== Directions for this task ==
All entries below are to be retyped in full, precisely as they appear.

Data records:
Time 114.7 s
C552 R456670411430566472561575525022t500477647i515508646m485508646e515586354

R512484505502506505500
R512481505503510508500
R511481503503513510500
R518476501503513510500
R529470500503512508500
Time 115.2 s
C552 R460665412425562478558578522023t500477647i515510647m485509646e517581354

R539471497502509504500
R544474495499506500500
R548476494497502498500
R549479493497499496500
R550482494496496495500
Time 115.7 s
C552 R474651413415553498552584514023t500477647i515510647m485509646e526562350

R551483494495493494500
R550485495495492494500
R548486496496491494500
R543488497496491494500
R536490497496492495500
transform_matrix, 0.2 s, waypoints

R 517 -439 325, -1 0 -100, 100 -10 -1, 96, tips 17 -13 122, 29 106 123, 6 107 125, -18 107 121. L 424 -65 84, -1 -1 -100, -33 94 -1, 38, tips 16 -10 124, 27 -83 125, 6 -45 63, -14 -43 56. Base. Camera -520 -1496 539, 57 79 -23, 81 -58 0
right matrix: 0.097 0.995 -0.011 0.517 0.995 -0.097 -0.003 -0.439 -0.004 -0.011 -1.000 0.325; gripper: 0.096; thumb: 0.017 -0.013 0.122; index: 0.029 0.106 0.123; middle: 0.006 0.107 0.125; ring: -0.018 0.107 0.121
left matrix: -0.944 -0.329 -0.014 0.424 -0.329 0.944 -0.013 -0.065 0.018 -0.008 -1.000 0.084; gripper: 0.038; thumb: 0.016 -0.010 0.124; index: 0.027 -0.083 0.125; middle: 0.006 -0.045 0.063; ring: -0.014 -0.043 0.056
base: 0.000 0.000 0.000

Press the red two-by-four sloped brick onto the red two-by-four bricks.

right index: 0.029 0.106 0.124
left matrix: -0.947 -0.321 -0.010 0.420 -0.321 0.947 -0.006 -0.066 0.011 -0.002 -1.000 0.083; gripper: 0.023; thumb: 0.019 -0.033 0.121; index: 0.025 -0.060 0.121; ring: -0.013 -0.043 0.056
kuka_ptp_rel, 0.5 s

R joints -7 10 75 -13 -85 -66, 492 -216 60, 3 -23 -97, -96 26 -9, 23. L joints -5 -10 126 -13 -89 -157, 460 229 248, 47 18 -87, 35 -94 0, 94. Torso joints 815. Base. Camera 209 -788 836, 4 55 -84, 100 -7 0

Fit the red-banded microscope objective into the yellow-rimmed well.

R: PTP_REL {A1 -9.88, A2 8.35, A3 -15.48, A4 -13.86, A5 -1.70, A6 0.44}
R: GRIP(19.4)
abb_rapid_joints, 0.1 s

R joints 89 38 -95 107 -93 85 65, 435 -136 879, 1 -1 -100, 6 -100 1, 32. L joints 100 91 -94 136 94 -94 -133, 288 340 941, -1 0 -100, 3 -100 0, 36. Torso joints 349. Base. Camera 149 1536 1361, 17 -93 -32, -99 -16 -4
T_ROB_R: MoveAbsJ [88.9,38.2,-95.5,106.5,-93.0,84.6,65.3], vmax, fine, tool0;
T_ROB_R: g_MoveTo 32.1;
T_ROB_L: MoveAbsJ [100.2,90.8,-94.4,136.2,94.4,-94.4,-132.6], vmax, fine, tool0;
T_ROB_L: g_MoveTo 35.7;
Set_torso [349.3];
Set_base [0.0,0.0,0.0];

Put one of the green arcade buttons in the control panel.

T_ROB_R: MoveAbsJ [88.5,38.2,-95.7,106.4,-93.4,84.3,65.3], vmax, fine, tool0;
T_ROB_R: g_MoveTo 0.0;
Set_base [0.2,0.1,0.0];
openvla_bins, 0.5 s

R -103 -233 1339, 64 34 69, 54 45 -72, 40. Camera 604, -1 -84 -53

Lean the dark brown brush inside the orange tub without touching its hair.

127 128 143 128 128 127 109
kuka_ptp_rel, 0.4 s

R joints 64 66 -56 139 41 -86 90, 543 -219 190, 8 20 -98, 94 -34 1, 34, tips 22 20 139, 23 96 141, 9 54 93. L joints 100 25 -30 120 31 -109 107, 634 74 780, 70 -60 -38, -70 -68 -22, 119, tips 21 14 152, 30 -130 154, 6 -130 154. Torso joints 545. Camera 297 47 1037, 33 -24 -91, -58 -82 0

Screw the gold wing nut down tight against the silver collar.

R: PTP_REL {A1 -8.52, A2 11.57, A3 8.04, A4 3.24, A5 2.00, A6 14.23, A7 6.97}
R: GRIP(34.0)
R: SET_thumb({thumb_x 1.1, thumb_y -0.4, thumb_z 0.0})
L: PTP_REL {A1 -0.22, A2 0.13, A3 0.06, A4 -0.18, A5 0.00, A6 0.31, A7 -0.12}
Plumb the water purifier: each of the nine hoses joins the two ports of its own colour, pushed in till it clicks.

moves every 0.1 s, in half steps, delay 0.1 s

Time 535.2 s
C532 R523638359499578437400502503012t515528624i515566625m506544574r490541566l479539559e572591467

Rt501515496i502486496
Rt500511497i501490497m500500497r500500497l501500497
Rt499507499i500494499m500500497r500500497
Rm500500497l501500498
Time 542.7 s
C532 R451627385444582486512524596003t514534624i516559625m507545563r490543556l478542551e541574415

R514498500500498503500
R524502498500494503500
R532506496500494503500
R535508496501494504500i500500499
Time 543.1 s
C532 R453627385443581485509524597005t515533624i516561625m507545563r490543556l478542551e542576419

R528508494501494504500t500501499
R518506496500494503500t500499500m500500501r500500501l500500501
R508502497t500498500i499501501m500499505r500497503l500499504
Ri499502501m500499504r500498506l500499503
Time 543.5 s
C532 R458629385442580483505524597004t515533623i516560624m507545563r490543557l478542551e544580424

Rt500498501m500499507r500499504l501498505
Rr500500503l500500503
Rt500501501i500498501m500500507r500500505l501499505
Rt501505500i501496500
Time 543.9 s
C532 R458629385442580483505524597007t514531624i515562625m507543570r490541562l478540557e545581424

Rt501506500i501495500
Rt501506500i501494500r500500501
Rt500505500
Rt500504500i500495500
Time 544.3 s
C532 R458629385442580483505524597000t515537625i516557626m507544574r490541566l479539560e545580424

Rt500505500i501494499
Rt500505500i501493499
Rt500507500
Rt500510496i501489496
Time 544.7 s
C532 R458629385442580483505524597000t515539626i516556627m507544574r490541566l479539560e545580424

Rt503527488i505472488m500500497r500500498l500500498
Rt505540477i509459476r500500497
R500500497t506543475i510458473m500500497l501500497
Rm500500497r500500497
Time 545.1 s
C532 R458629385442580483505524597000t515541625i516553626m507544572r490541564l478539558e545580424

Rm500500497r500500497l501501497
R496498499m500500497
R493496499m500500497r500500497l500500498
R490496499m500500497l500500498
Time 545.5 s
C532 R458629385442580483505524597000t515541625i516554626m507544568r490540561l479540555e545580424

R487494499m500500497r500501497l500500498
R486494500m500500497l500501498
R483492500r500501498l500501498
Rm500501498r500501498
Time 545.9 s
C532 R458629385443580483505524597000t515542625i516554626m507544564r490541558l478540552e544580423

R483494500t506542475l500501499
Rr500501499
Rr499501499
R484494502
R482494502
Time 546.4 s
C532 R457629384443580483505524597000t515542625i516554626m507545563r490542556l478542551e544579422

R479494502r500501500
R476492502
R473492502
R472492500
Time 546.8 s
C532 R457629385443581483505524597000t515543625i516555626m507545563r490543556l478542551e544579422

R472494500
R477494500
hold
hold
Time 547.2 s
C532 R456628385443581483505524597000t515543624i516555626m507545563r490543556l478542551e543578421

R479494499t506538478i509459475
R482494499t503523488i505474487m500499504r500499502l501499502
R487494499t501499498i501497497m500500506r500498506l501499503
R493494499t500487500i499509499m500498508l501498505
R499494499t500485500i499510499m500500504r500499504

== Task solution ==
Time 114.7 s
C552 R456670411430566472561575525022t500477647i515508646m485508646e515586354

R512484505502506505500
R512481505503510508500
R511481503503513510500
R518476501503513510500
R529470500503512508500
Time 115.2 s
C552 R460665412425562478558578522023t500477647i515510647m485509646e517581354

R539471497502509504500
R544474495499506500500
R548476494497502498500
R549479493497499496500
R550482494496496495500
Time 115.7 s
C552 R474651413415553498552584514023t500477647i515510647m485509646e526562350

R551483494495493494500
R550485495495492494500
R548486496496491494500
R543488497496491494500
R536490497496492495500
transform_matrix, 0.2 s, waypoints

R 517 -439 325, -1 0 -100, 100 -10 -1, 96, tips 17 -13 122, 29 106 123, 6 107 125, -18 107 121. L 424 -65 84, -1 -1 -100, -33 94 -1, 38, tips 16 -10 124, 27 -83 125, 6 -45 63, -14 -43 56. Base. Camera -520 -1496 539, 57 79 -23, 81 -58 0
right matrix: 0.097 0.995 -0.011 0.517 0.995 -0.097 -0.003 -0.439 -0.004 -0.011 -1.000 0.325; gripper: 0.096; thumb: 0.017 -0.013 0.122; index: 0.029 0.106 0.123; middle: 0.006 0.107 0.125; ring: -0.018 0.107 0.121
left matrix: -0.944 -0.329 -0.014 0.424 -0.329 0.944 -0.013 -0.065 0.018 -0.008 -1.000 0.084; gripper: 0.038; thumb: 0.016 -0.010 0.124; index: 0.027 -0.083 0.125; middle: 0.006 -0.045 0.063; ring: -0.014 -0.043 0.056
base: 0.000 0.000 0.000

Press the red two-by-four sloped brick onto the red two-by-four bricks.

right index: 0.029 0.106 0.124
left matrix: -0.947 -0.321 -0.010 0.420 -0.321 0.947 -0.006 -0.066 0.011 -0.002 -1.000 0.083; gripper: 0.023; thumb: 0.019 -0.033 0.121; index: 0.025 -0.060 0.121; ring: -0.013 -0.043 0.056
kuka_ptp_rel, 0.5 s

R joints -7 10 75 -13 -85 -66, 492 -216 60, 3 -23 -97, -96 26 -9, 23. L joints -5 -10 126 -13 -89 -157, 460 229 248, 47 18 -87, 35 -94 0, 94. Torso joints 815. Base. Camera 209 -788 836, 4 55 -84, 100 -7 0

Fit the red-banded microscope objective into the yellow-rimmed well.

R: PTP_REL {A1 -9.88, A2 8.35, A3 -15.48, A4 -13.86, A5 -1.70, A6 0.44}
R: GRIP(19.4)
abb_rapid_joints, 0.1 s

R joints 89 38 -95 107 -93 85 65, 435 -136 879, 1 -1 -100, 6 -100 1, 32. L joints 100 91 -94 136 94 -94 -133, 288 340 941, -1 0 -100, 3 -100 0, 36. Torso joints 349. Base. Camera 149 1536 1361, 17 -93 -32, -99 -16 -4
T_ROB_R: MoveAbsJ [88.9,38.2,-95.5,106.5,-93.0,84.6,65.3], vmax, fine, tool0;
T_ROB_R: g_MoveTo 32.1;
T_ROB_L: MoveAbsJ [100.2,90.8,-94.4,136.2,94.4,-94.4,-132.6], vmax, fine, tool0;
T_ROB_L: g_MoveTo 35.7;
Set_torso [349.3];
Set_base [0.0,0.0,0.0];

Put one of the green arcade buttons in the control panel.

T_ROB_R: MoveAbsJ [88.5,38.2,-95.7,106.4,-93.4,84.3,65.3], vmax, fine, tool0;
T_ROB_R: g_MoveTo 0.0;
Set_base [0.2,0.1,0.0];
openvla_bins, 0.5 s

R -103 -233 1339, 64 34 69, 54 45 -72, 40. Camera 604, -1 -84 -53

Lean the dark brown brush inside the orange tub without touching its hair.

127 128 143 128 128 127 109
kuka_ptp_rel, 0.4 s

R joints 64 66 -56 139 41 -86 90, 543 -219 190, 8 20 -98, 94 -34 1, 34, tips 22 20 139, 23 96 141, 9 54 93. L joints 100 25 -30 120 31 -109 107, 634 74 780, 70 -60 -38, -70 -68 -22, 119, tips 21 14 152, 30 -130 154, 6 -130 154. Torso joints 545. Camera 297 47 1037, 33 -24 -91, -58 -82 0

Screw the gold wing nut down tight against the silver collar.

R: PTP_REL {A1 -8.52, A2 11.57, A3 8.04, A4 3.24, A5 2.00, A6 14.23, A7 6.97}
R: GRIP(34.0)
R: SET_thumb({thumb_x 1.1, thumb_y -0.4, thumb_z 0.0})
L: PTP_REL {A1 -0.22, A2 0.13, A3 0.06, A4 -0.18, A5 0.00, A6 0.31, A7 -0.12}
Plumb the water purifier: each of the nine hoses joins the two ports of its own colour, pushed in till it clicks.

moves every 0.1 s, in half steps, delay 0.1 s

Time 535.2 s
C532 R523638359499578437400502503012t515528624i515566625m506544574r490541566l479539559e572591467

Rt501515496i502486496
Rt500511497i501490497m500500497r500500497l501500497
Rt499507499i500494499m500500497r500500497
Rm500500497l501500498
Time 542.7 s
C532 R451627385444582486512524596003t514534624i516559625m507545563r490543556l478542551e541574415

R514498500500498503500
R524502498500494503500
R532506496500494503500
R535508496501494504500i500500499
Time 543.1 s
C532 R453627385443581485509524597005t515533624i516561625m507545563r490543556l478542551e542576419

R528508494501494504500t500501499
R518506496500494503500t500499500m500500501r500500501l500500501
R508502497t500498500i499501501m500499505r500497503l500499504
Ri499502501m500499504r500498506l500499503
Time 543.5 s
C532 R458629385442580483505524597004t515533623i516560624m507545563r490543557l478542551e544580424

Rt500498501m500499507r500499504l501498505
Rr500500503l500500503
Rt500501501i500498501m500500507r500500505l501499505
Rt501505500i501496500
Time 543.9 s
C532 R458629385442580483505524597007t514531624i515562625m507543570r490541562l478540557e545581424

Rt501506500i501495500
Rt501506500i501494500r500500501
Rt500505500
Rt500504500i500495500
Time 544.3 s
C532 R458629385442580483505524597000t515537625i516557626m507544574r490541566l479539560e545580424

Rt500505500i501494499
Rt500505500i501493499
Rt500507500
Rt500510496i501489496
Time 544.7 s
C532 R458629385442580483505524597000t515539626i516556627m507544574r490541566l479539560e545580424

Rt503527488i505472488m500500497r500500498l500500498
Rt505540477i509459476r500500497
R500500497t506543475i510458473m500500497l501500497
Rm500500497r500500497
Time 545.1 s
C532 R458629385442580483505524597000t515541625i516553626m507544572r490541564l478539558e545580424

Rm500500497r500500497l501501497
R496498499m500500497
R493496499m500500497r500500497l500500498
R490496499m500500497l500500498
Time 545.5 s
C532 R458629385442580483505524597000t515541625i516554626m507544568r490540561l479540555e545580424

R487494499m500500497r500501497l500500498
R486494500m500500497l500501498
R483492500r500501498l500501498
Rm500501498r500501498
Time 545.9 s
C532 R458629385443580483505524597000t515542625i516554626m507544564r490541558l478540552e544580423

R483494500t506542475l500501499
Rr500501499
Rr499501499
R484494502
R482494502
Time 546.4 s
C532 R457629384443580483505524597000t515542625i516554626m507545563r490542556l478542551e544579422

R479494502r500501500
R476492502
R473492502
R472492500
Time 546.8 s
C532 R457629385443581483505524597000t515543625i516555626m507545563r490543556l478542551e544579422

R472494500
R477494500
hold
hold
Time 547.2 s
C532 R456628385443581483505524597000t515543624i516555626m507545563r490543556l478542551e543578421

R479494499t506538478i509459475
R482494499t503523488i505474487m500499504r500499502l501499502
R487494499t501499498i501497497m500500506r500498506l501499503
R493494499t500487500i499509499m500498508l501498505
R499494499t500485500i499510499m500500504r500499504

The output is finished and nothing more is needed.